Sin embargo, los escasos segundos que pasaron entre la interrupción del normal funcionamiento del ascensor y la reanudación del mismo, me parecieron eternos. Mi condición de hombre no me permitió demostrar una sensación de miedo, más bien me demandaba la demostración del control de los acontecimientos. ¿Qué imagen daría si la histeria me hubiese dominado ante la situación producida?

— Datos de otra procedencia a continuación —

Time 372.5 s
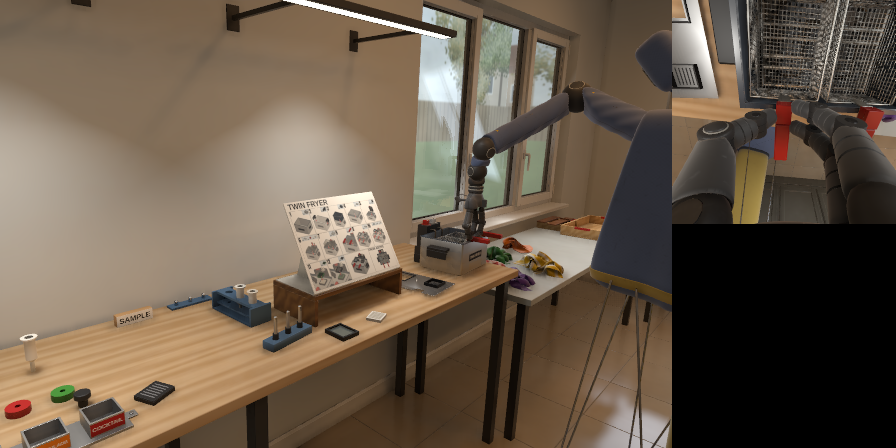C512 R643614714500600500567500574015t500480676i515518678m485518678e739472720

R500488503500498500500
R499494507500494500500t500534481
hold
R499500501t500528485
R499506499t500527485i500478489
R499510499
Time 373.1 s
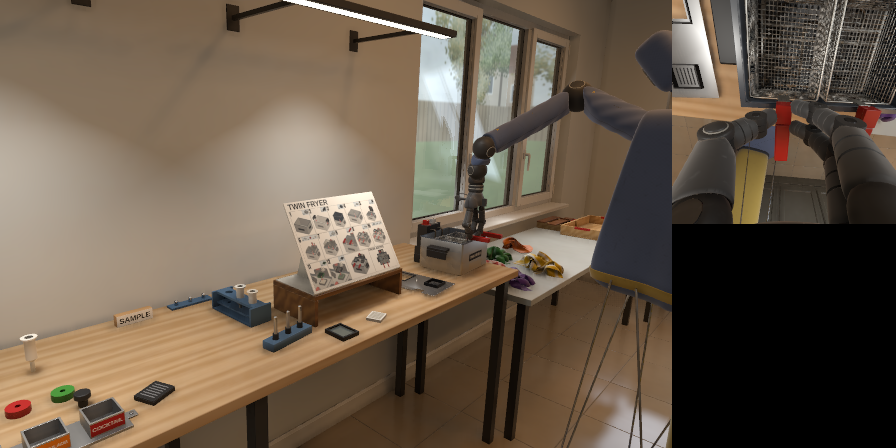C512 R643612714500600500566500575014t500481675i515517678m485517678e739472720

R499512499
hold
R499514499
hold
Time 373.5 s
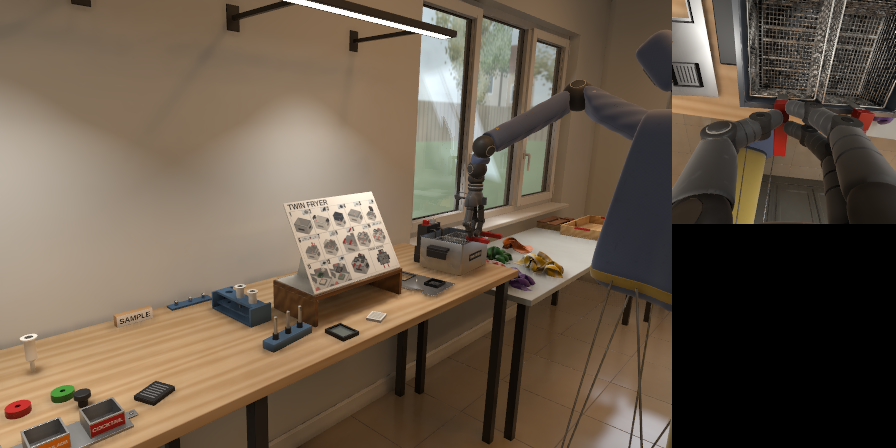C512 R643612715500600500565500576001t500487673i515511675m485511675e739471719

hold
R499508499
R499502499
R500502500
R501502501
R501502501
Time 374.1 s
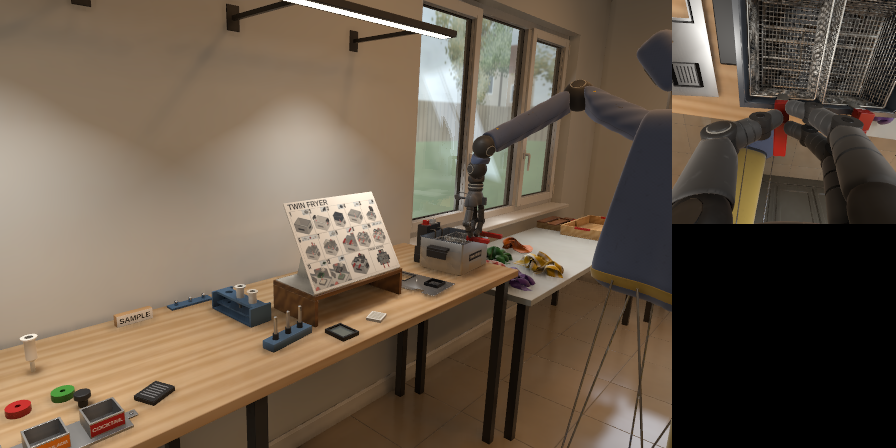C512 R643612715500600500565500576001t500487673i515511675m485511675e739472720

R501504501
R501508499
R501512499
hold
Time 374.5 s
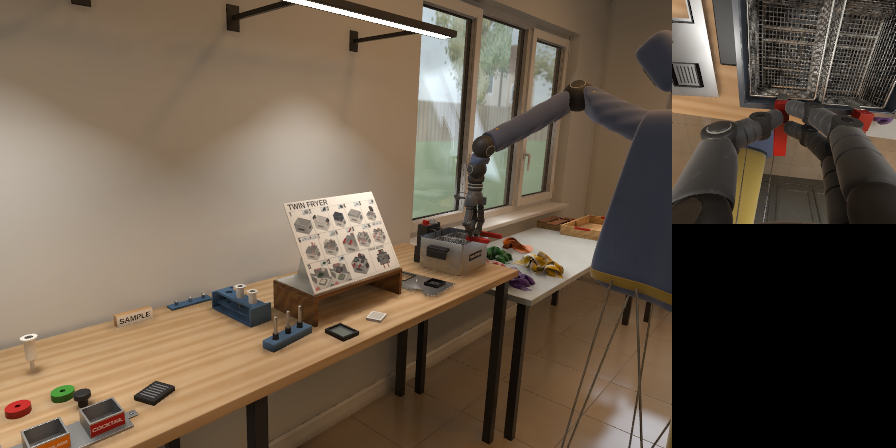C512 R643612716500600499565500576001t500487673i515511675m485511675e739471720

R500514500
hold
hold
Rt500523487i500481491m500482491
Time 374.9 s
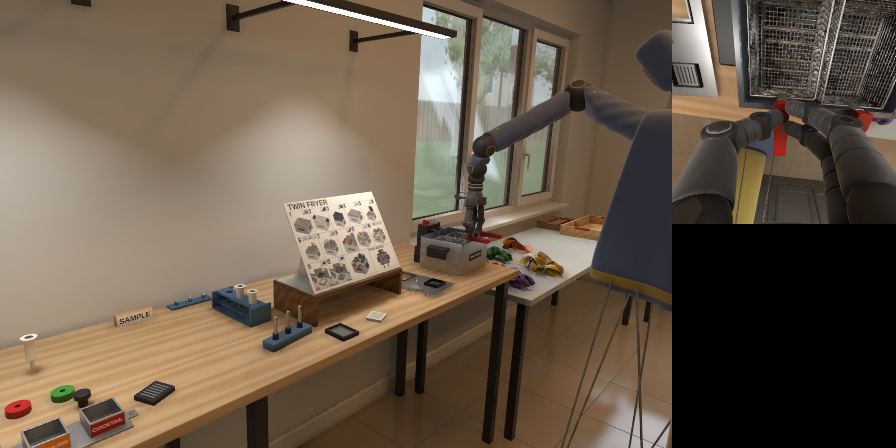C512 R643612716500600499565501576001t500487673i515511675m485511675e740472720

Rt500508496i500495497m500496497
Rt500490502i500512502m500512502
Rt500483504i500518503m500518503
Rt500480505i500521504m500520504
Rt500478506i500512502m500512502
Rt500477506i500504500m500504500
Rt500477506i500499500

Estaba obligado a trasmitir serenidad ante aquel monumento de mujer; tenía que mostrarme como el héroe que nos enseñaban en las películas, donde siempre el protagonista masculino protegía a la chica indefensa. Menuda gilipollez machista que nos han ido inculcando desde niños y que no terminamos de sacudirnos del todo, en una sociedad evolucionada e igualitaria, donde no tiene porque ser la mujer el sexo débil. Los hombres también lloramos y sentimos miedo, aunque nos hagamos los fuertes ante ellas.
 
Por fin, tras un par de minutos, salimos de aquel temible trance y nos encontrábamos en el pasillo que conducía a las diferentes habitaciones de aquel majestuoso Parador. Abigail me deseó las buenas noches con la delicadeza de una rosa que te acaricia con sus pétalos, como si tu amada te besara la comisura de los labios. Su voz me supo a melodía celestial, tan delicada resultó a mis oídos como una música relajante en el silencio de la madrugada. La figura de Abigail, enhiesta y esbelta, se fue perdiendo tras la puerta de su habitación, mientras yo contemplaba sus piernas y las braguitas que se traslucía a través de la fina tela de su vestido. Ante aquél espectáculo tan sublime, ante aquella salvaje belleza de la naturaleza, sentí de nuevo el deseo más primitivo, el instinto animal que todos llevamos dentro. Me eché en la cama con el deseo imperioso de descansar del agotador día que llevaba, y con el reto de olvidarme de aquellas dos hermosuras que dormían en el mismo Parador donde me encontraba. Pasaron los minutos y no conseguía conciliar el sueño, mi mente sólo espacio para el culito de la Lolita de pantalones tejanos y para las braguitas de Abigail. Encendí la luz y me dispuse a entretenerme con la lectura de una de las novelas eróticas que tenía apiladas en la mesita de noche. No sirvió de nada, mi pensamiento seguía centrado en aquellas dos fantásticas mujeres, tan dispares y distintas entre sí, que me atraían sobremanera y por las que moría de ganas de poseerlas. Salí de la habitación y me dirigí a la planta baja del edificio, donde me había percatado de la existencia de una sala con pista de baile y su correspondiente bar. Y allí estaba ella, apostada en la barra del bar iluminada por una débil luz halógena que hacía que sus cabellos rubios perecieran rayos de luz. Al contemplar su cuerpo tan sensual el corazón volvió a galopar como un caballo desbocado dentro de mi pecho. Deseé con ahínco depositar mi semen en el interior de su vagina cual abeja que revolotea alrededor de una flor deseosa de polinizar. Aunque más una mansa abeja obrera me sentía una avispa rabiosa que anhelaba clavarle el aguijón hasta el fondo, pues llevaba un día de permanentes excitaciones y estímulos sexuales y sentía enorme ganas de descargar tanto semen almacenado en mis hinchados testículos.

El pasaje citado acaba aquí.